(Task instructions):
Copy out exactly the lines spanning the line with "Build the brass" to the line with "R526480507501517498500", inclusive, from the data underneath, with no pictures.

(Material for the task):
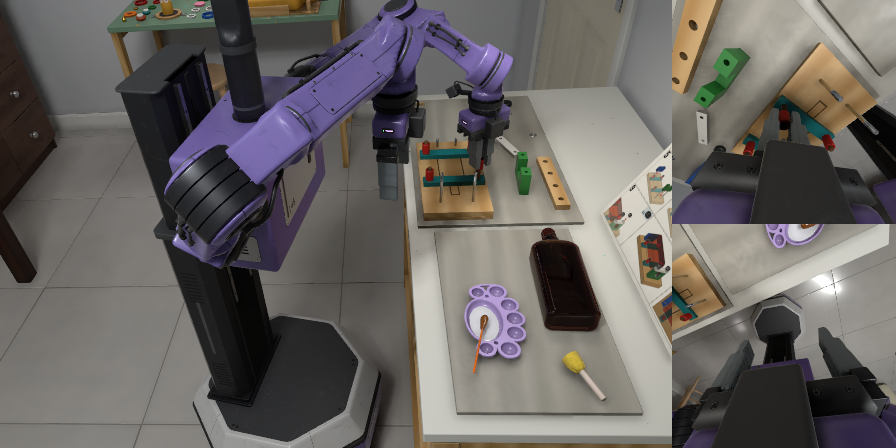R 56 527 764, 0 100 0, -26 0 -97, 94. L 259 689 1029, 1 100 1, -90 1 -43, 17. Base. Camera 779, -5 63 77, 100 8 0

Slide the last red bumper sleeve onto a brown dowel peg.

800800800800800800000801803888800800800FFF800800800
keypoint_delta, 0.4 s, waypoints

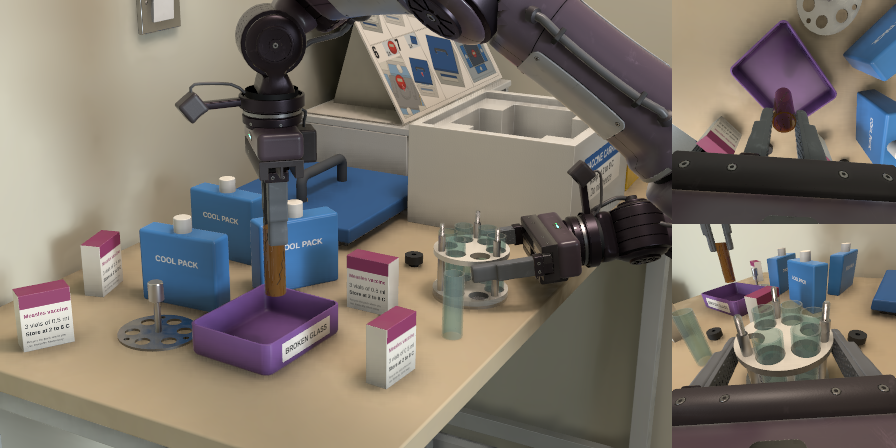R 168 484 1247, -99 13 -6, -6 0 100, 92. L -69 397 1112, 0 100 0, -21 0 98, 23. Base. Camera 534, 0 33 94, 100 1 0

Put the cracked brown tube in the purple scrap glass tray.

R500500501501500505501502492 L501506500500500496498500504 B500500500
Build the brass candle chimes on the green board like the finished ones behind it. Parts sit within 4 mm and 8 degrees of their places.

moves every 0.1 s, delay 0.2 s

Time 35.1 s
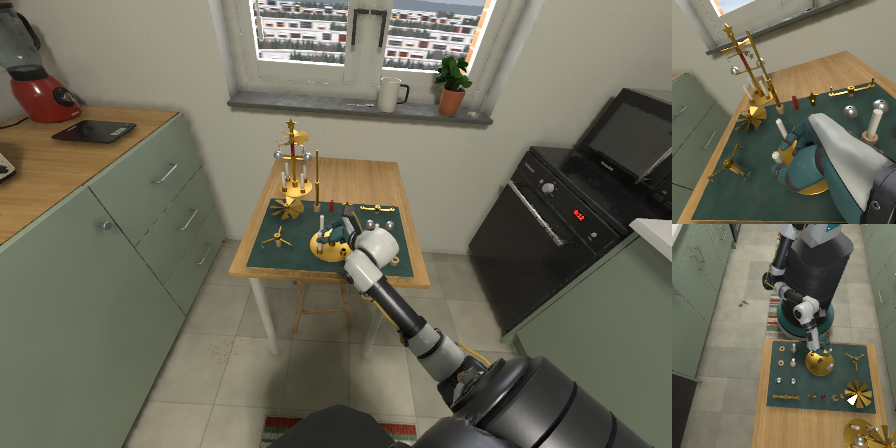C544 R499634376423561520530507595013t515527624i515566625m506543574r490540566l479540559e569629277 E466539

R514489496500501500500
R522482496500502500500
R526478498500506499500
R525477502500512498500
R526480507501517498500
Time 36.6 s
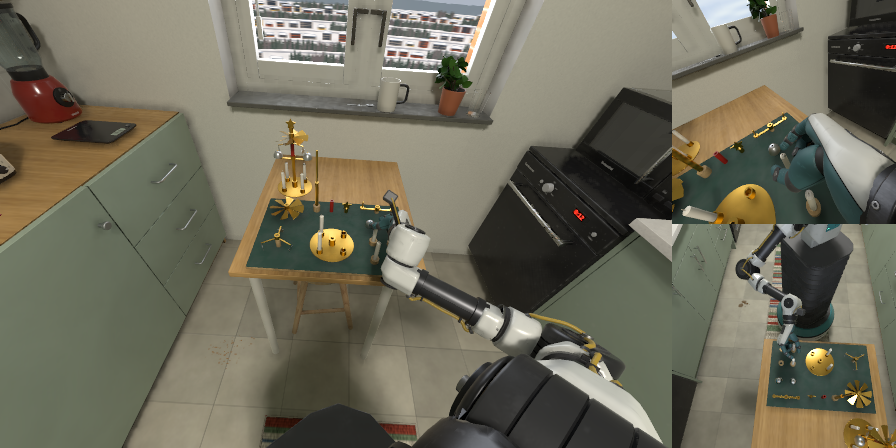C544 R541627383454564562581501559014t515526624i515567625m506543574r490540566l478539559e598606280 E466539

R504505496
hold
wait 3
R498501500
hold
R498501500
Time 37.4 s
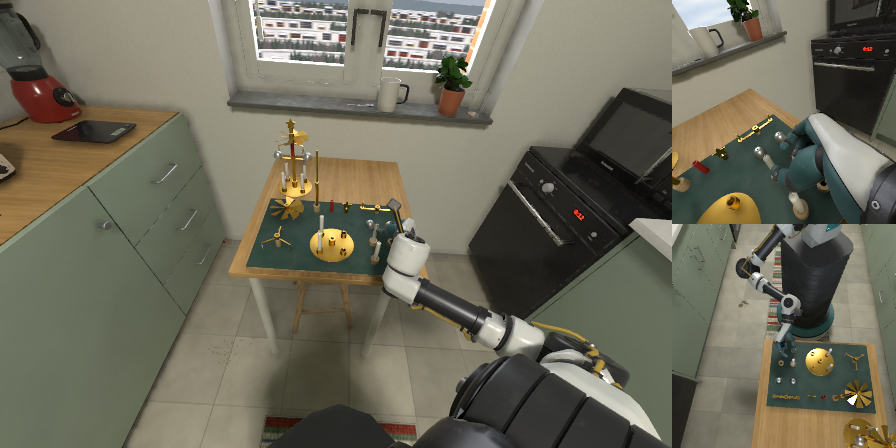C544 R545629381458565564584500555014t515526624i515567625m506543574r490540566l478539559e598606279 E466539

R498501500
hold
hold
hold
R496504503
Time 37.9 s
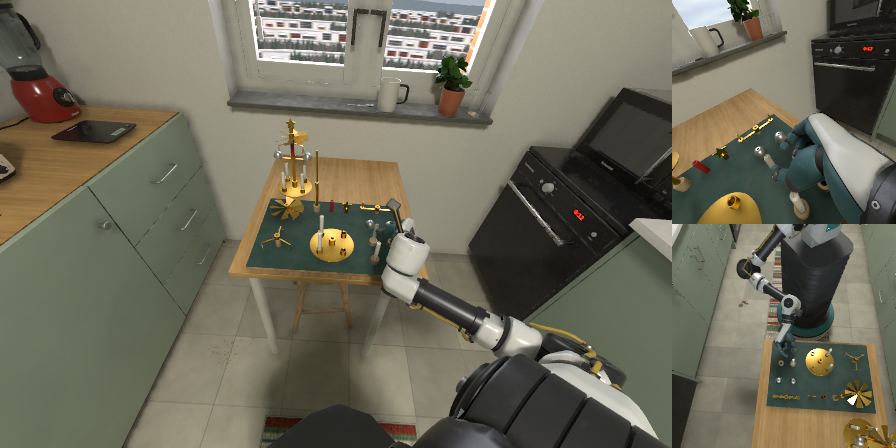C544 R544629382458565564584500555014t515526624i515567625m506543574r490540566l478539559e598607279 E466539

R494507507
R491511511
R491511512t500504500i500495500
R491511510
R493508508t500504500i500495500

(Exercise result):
Build the brass candle chimes on the green board like the finished ones behind it. Parts sit within 4 mm and 8 degrees of their places.

moves every 0.1 s, delay 0.2 s

Time 35.1 s
C544 R499634376423561520530507595013t515527624i515566625m506543574r490540566l479540559e569629277 E466539

R514489496500501500500
R522482496500502500500
R526478498500506499500
R525477502500512498500
R526480507501517498500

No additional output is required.